Олег перекрестился. Ульдин уколол палец и стряхнул несколько капель крови в огонь. Эриссу Рейд в темноте не разглядел.
Она приняла участие в последовавшем пире. Пировали с легким сердцем, передавая друг другу мехи с вином. Потом один из воинов встал, тронул струны лиры и запел:
Славный восстал Гиппиом, победивший злокозненных горцев,
Тот, что селенья их сжег, а самих их стервятникам бросил,
Женщин и злато добыл и главу вождя их, Скейдона.
Громко в руке его лук зазвенел и стрела полетела.
Остальные моряки под эту песню плясали на песке.

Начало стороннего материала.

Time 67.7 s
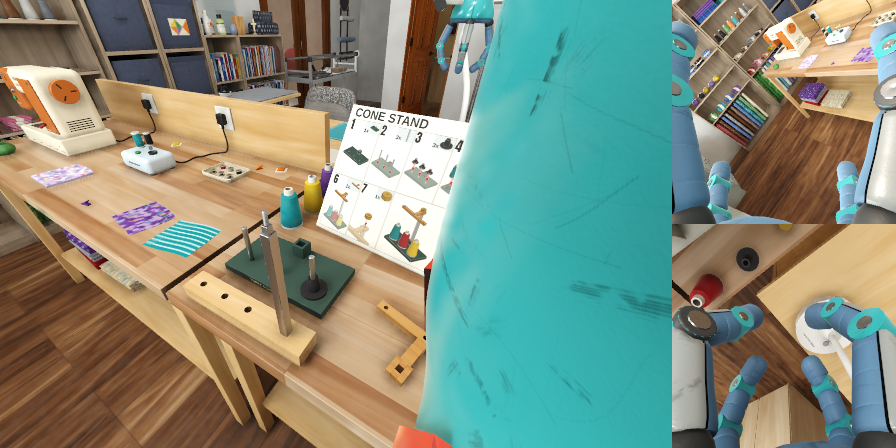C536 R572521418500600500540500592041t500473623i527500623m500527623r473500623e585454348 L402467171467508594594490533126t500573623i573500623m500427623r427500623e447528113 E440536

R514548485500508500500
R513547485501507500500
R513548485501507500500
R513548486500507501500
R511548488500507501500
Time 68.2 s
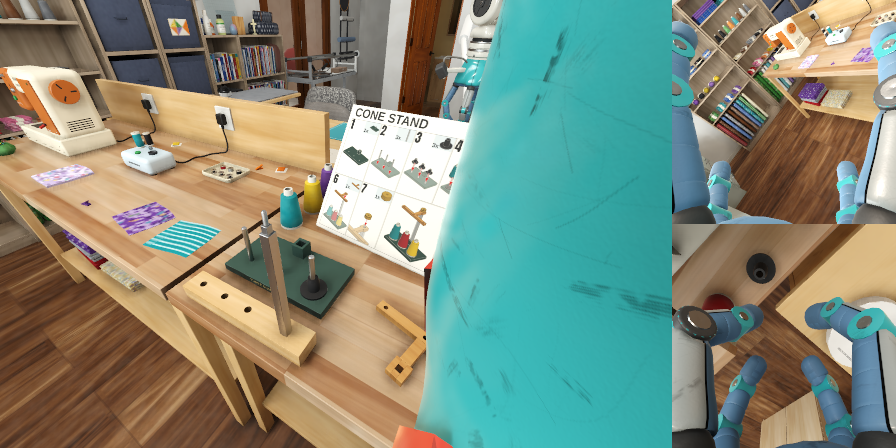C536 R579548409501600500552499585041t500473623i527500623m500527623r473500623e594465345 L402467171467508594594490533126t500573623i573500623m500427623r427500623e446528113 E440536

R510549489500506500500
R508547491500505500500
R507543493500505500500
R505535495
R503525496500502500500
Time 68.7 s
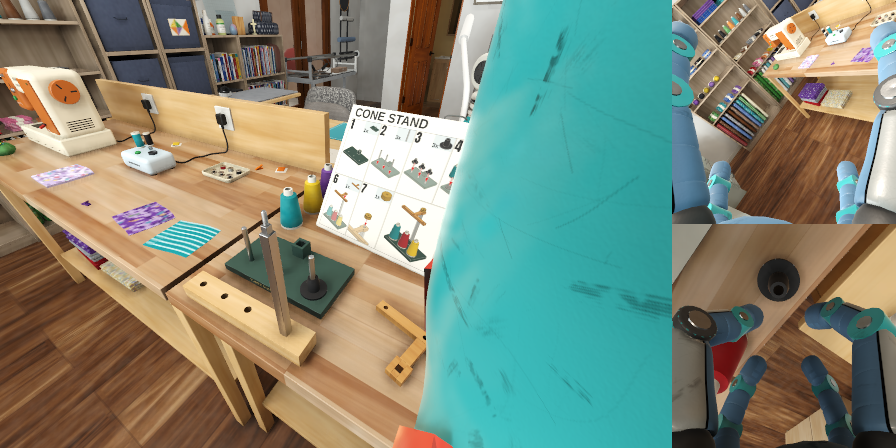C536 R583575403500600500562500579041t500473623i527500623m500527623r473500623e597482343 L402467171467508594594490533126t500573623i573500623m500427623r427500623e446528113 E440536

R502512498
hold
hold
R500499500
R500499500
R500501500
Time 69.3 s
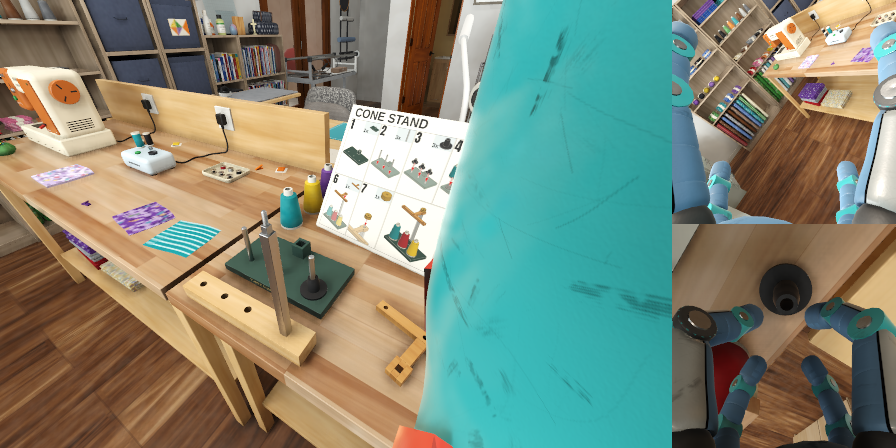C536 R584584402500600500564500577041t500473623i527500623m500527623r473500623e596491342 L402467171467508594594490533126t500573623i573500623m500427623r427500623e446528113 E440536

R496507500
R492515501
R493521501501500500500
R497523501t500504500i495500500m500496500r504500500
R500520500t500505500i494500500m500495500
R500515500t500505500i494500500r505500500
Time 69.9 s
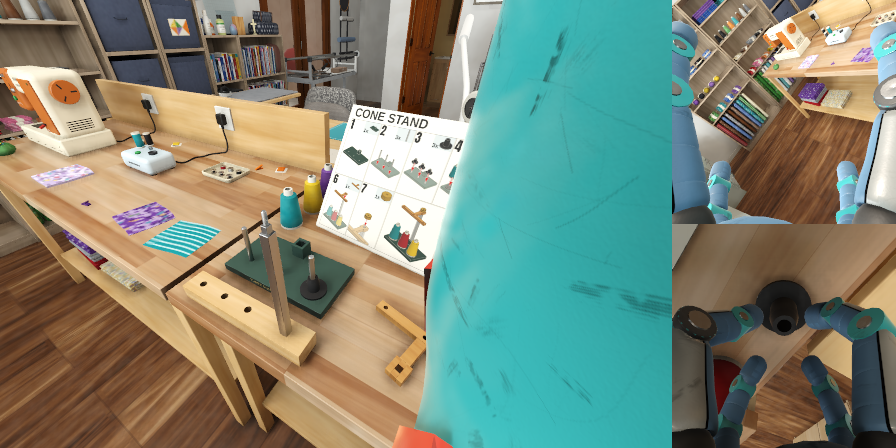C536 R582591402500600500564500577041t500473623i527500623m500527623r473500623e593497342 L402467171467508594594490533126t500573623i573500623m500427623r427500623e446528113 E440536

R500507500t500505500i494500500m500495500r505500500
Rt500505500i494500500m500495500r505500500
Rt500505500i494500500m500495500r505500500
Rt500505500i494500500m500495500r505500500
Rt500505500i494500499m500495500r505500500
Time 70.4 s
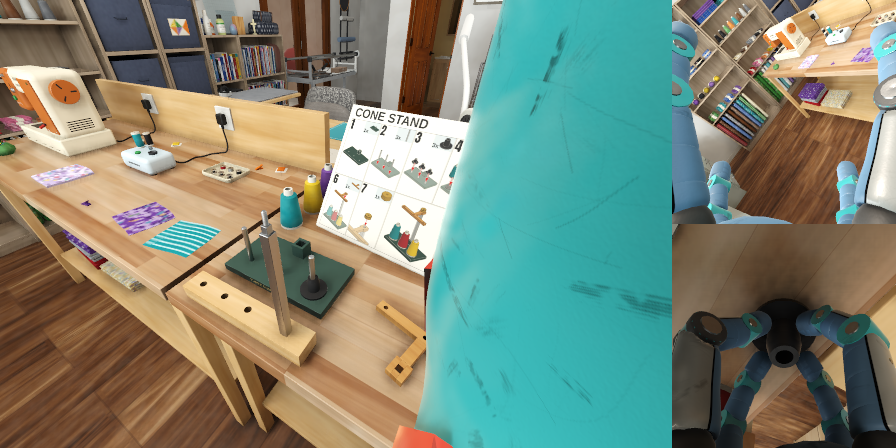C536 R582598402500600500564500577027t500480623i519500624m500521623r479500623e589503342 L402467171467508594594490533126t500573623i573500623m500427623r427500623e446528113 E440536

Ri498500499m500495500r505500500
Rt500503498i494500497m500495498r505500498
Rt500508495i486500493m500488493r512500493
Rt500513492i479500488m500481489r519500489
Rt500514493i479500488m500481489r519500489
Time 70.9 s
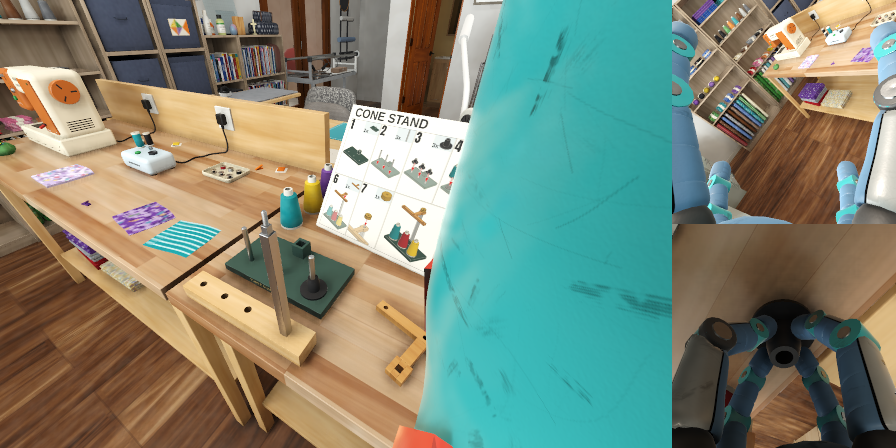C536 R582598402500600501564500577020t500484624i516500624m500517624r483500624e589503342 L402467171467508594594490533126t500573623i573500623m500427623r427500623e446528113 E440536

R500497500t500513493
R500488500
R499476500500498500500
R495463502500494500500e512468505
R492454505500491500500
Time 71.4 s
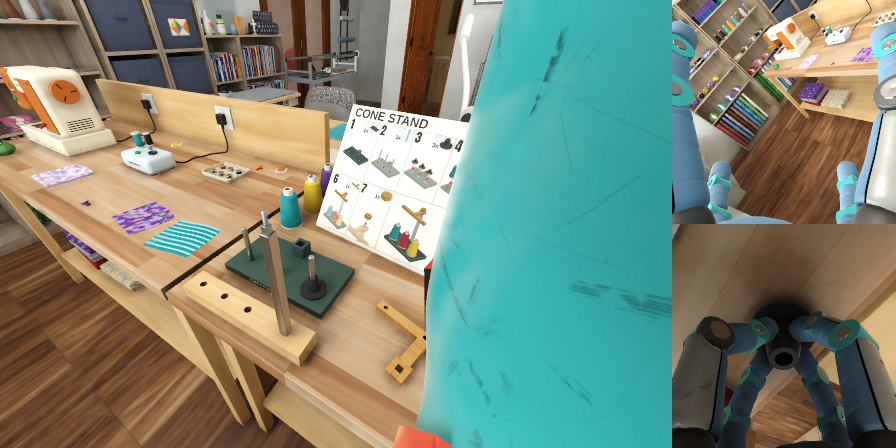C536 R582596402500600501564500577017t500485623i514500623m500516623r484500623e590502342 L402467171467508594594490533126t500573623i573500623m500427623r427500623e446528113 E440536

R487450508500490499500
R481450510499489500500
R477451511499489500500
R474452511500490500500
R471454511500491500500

Когда ахейцы сели, встал Ульдин.
— Я спою вам песню, — предложил он.
— А после я, — сказал Олег. — Песню про странника, которого занесло так далеко от родимого Новгорода… — он икнул и стал тереть глаза кулачищем.
— Моя песня про степь, — сказал Ульдин. — Она поросла травой, а весной на ней алеют маки, словно кровь, и бродят жеребята на тонких ножках. Морды их нежнее щеки ребенка, и снится им день, когда они галопом поскачут догонять радугу…
Он запрокинул голову и запел на родном языке. И голос, и мелодия были на удивление нежными.
Рейд сел в стороне от костра, чтобы видеть все. Вдруг он почувствовал, что его тянут за рукав. Обернулся и увидел неясную фигуру Эриссы. Сердце его замерло. Он тихо, как мог, поднялся и вышел за ней из круга света на тропу.
Под деревьями было темно. Взявшись за руки, они на ощупь находили дорогу. Через несколько минут подъема перед ними была поляна. С трех сторон ее окружал лес. Светила луна. Рейд часто любовался ею на корабле, перед тем, как уснуть. Но тут было настоящее волшебство. И луна, и звезды отражались в зеркале моря. Звезды были и в траве, и на камнях — это сверкала роса. Воздух был теплее, чем на берегу, словно лес согревал его своим дыхание. Остро пахло прелой листвой. Негромко прокричала сова. Между камнями, поросшими мхом, жужжал ручей.
Эрисса вздохнула:
— Я надеялась, что для разговора мы найдем как раз такое место, освященное Ее близостью.
Этого момента он все время боялся, но сейчас ощутил в ней полную покорность судьбе — покорность, лишенную и печали, и радости.
Она расстелила плащ. Оба сели лицом к воде. Пальцы Эриссы коснулись бороды Рейда. Он увидел ее улыбку.
— С каждым днем ты все больше походишь на того Дункана, которого я знала, — прошептала она.
— Так расскажи мне, что с нами было, — попросил он.
Эрисса покачала головой.
— Я не все помню, особенно ближе к концу — какие-то обрывки, все в тумане… Рука, которая гладит меня, тихие слова… И колдунья, та, которая заставила меня заснуть и все забыть, — она всхлипнула. — Конечно, это было милосердием, если подумать, какие ужасы ожидали меня потом. Если бы и это «потом» так же затерялось в тумане.